Bin ich schön? Barbara Döring (Lina Wendel) lebt mit ihrem Mann in einer Wohnung des Hauses, in dem auch das Opfer wohnte.NDR/Thorsten Jander

So beginnt die Folge auch mit einer Party, zu der Andrea, Neles Freundin, eingeladen hatte und die sie nicht überleben wird. Die Gäste – ausschließlich Männer, die sich online und unter Phantasienamen bei Andrea angemeldet hatten – werden im Zuge der Ermittlungen enttarnt, aber die mädchenhafte Nele verfolgt dabei ihren eigenen Weg und heftet sich an Borowski, was schon rasch ungewöhnliche Züge annimmt. Sie ruft ihn an, mit unterdrückter oder ersichtlicher Nummer, sie schlägt sich selbst die Stirn blutig, um sich von ihm in seiner Privatwohnung versorgen zu lassen, sie duzt ihn plötzlich und lässt sich auch von seiner deutlichen Abwehr nicht verscheuchen. Wie sie aber auf Zurückweisung reagiert, zeigt sich in einer Szene, in der Borowski fehlt: Nele, die an einer Fischbude arbeitet, fühlt sich kurz von einem Kunden beachtet und geschätzt, bis plötzlich dessen Freundin neben ihm steht und ihn küsst.
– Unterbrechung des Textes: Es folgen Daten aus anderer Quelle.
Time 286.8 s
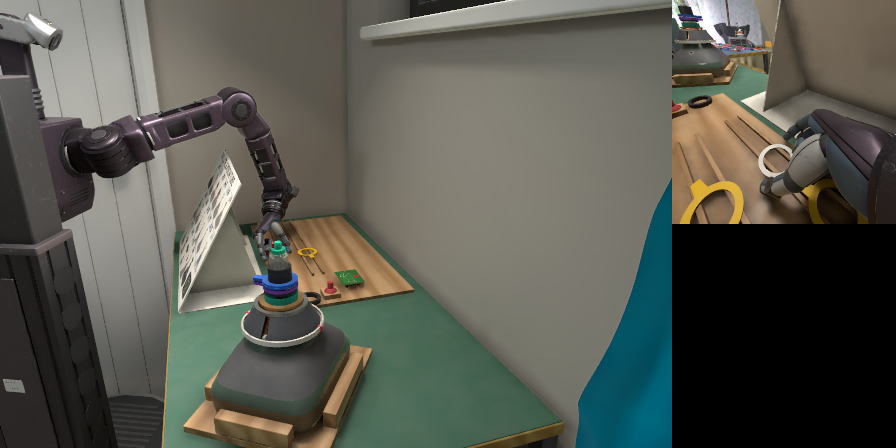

Aus ihrem Entsetzen darüber wird schlagartig Wut, sodass sie vom Boden des Imbisses Dreck aufklaubt und im Fischbrötchen versteckt.
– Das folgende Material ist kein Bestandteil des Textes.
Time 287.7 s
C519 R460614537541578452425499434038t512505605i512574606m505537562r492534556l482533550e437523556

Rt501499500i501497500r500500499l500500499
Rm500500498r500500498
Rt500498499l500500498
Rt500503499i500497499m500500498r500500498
Es sind Szenen wie diese, die dem Film bei manchen Stereotypen eine besondere Klasse verleihen, und man fragt sich, warum „Borowski und das hungrige Herz“ nach seiner Fertigstellung so lange nicht gesendet wurde: Gedreht 2021, hatte dieser „Tatort“ im Oktober 2022 Premiere auf dem Filmfest Hamburg, musste aber bis zur Ausstrahlung an diesem Sonntag noch drei Folgen der Reihe an sich vorbeiziehen lassen. Das ist schade, etwa für Laura Balzer, die einen fabelhaften Auftritt hat, für die sie schon früher hätte gefeiert werden sollen.
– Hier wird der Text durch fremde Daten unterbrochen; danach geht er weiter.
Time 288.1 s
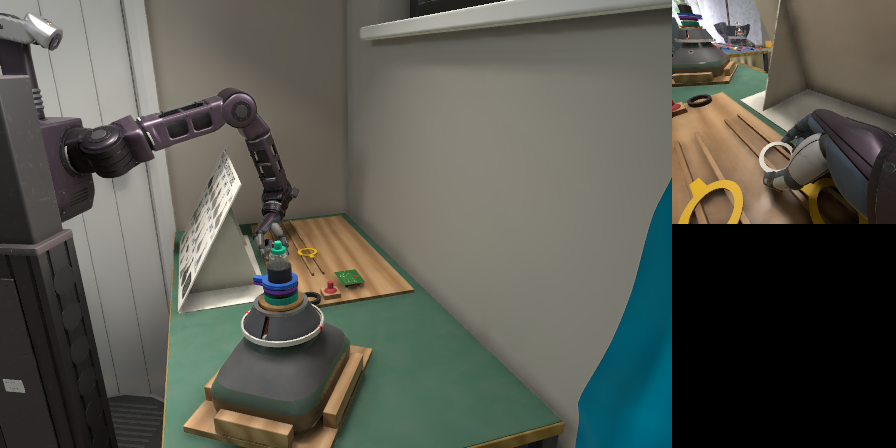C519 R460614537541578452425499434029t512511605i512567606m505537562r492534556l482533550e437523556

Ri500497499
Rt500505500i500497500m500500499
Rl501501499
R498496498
Trailer„Borowski und das hungrige Herz“

Mit Borowskis Frage „Geht es Ihnen gut“ kann Nele ersichtlich nichts anfangen, und als sie den Werdegang ihrer Freundin, die sie in der Selbsthilfegruppe der „Liebes- und Sexabhängigen“ kennenlernte, für Borowski rekapituliert, sagt sie: „Perfekt können wir nicht.“ Das gilt, gerade in der Liebe, für alle Protagonisten dieser Folge. Mit Sex hat das nicht notwendig zu tun, höchstens insofern, als seine Abwesenheit bei einigen der Menschen, mit denen Borowski und Sahin hier zu tun haben, zu derselben tiefen Traurigkeit führen kann wie jene, die Andrea und ihre Besucher so entschlossen übertünchen. Das zu erkennen darf man von Borowski in seinem vorletzten Fall erwarten.

Der Tatort: Borowski und das hungrige Herz läuft am Sonntag um 20.15 Uhr im Ersten.